射手座何とか、ダイアモンド・・・って、何かが可笑しいんですけど。
「エイミ、あのCD特集の・・・」
「あ、あれはね。ナツコさんの声とあの歌手の普段の声が凄っく似ているの!」
その歌手は全く聞いた事すら、ないんですけど。
銀河の歌姫って言われても・・・ねぇ。
「ラクス・クラインさん・・・ですよね?私、大ファンなんですよ!」
「ありがとうございます。あの・・・お花を買いたいんですけど・・・」
さすが、ラクスだ。
自分のペースを維持している。
そういえば、ラクスはB型・・・って血液型は関係ないか。
隣でエイミが、ナツコさんのオススメする花を持ってきてと、言っている。
「あ、はい。

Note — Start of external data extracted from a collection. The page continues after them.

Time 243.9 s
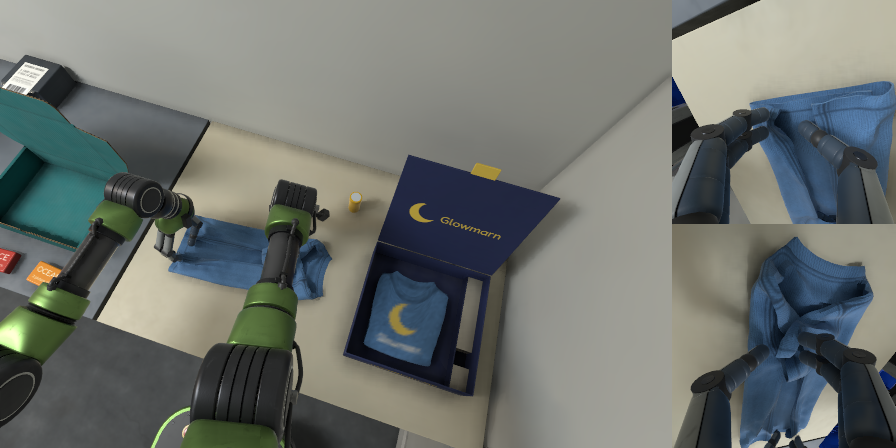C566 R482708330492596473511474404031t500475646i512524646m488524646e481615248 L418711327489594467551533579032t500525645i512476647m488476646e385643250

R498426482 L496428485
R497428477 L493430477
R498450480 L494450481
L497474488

少し待っていてくださいね」
数分後。
彼女が持ってきたのは、なんときちゃったカーネーション。
季節はあまりに外れている花。
とはいえ、持ってきてくれたのは事実。
僕とラクスはそれを買って、マルキオ邸に戻った。
エイミはナツコさんとしばらく話してから、戻るとの事。
*
「キラ、約束のものは?」
「季節後れのカーネーションだよ」
何故か、カーネーションに喜ぶ母さん。
やっぱり、プレゼントが欲しかっただけじゃないのかな?
と思いながら、その場を切り抜けた。
でも、あれだけは言っておきたい。
「母さん」
「何?」
「ありがとう」
僕はそう言って、その場を去った。
やっぱり、照れるものだからね。
お礼を言うのって。
「え?ちょっと、キラ!・・・もう、ありがとう、キラ」
END
後書き
久々の短編です。
ネタはマク○スFのものですな。
この作品のキラはまあ、フリーダムみたいに凄いんですがね。
曲はオリコン上位に来るほどに有名な物が多いですので、機会があれば一度聞いてみる事をお勧めします。

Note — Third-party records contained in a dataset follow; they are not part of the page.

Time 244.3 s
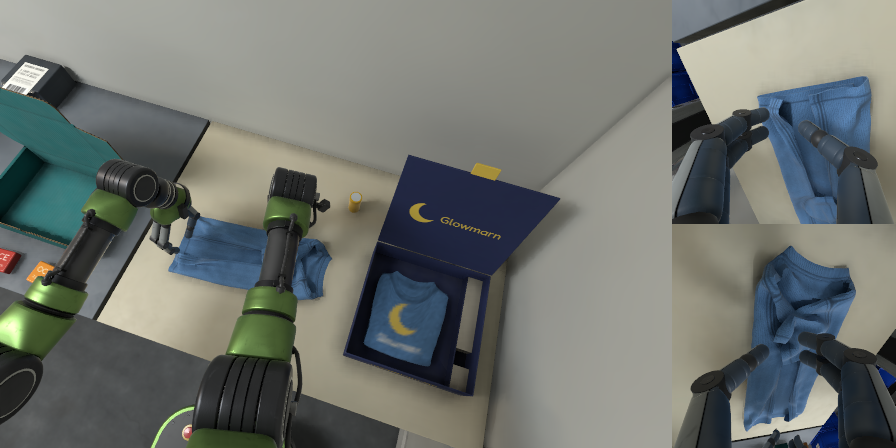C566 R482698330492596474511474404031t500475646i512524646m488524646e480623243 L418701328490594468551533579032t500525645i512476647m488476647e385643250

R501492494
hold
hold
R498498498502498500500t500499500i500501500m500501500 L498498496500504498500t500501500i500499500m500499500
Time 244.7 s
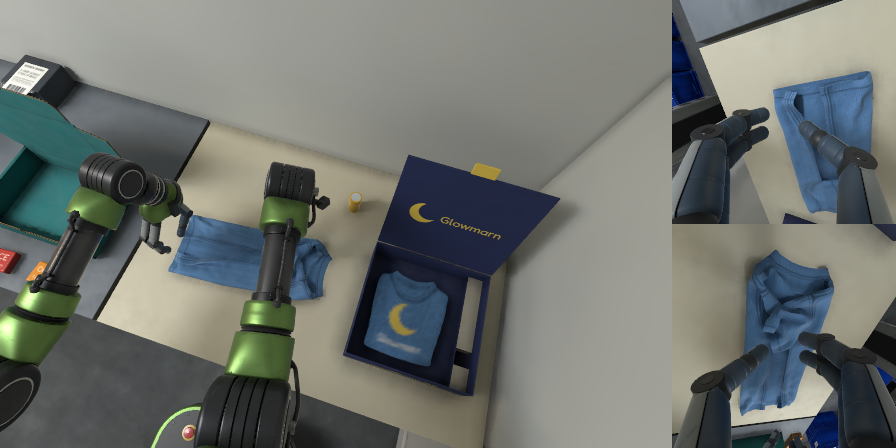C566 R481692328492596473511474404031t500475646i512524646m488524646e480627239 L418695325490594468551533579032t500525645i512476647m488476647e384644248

作品自体もオススメで、その人気度はブルーレイの売上1位を記録するほど(少し違うかもしれません)+某球団の監督がガンダム禁止令により、この作品に不倫していることでも有名です。
さて、マク○スFの話は置きまして。
というわけで、今回初登場がナツコ。
イメージCVはネタで分かる人も居るかもしれませんが、遠藤綾さんです。
しかし、この時系列(SEED終了後)のみ変な方向へ拡張されてますね。
いい加減、DESTINY終了後も書きたいのですが、創作意欲が・・・。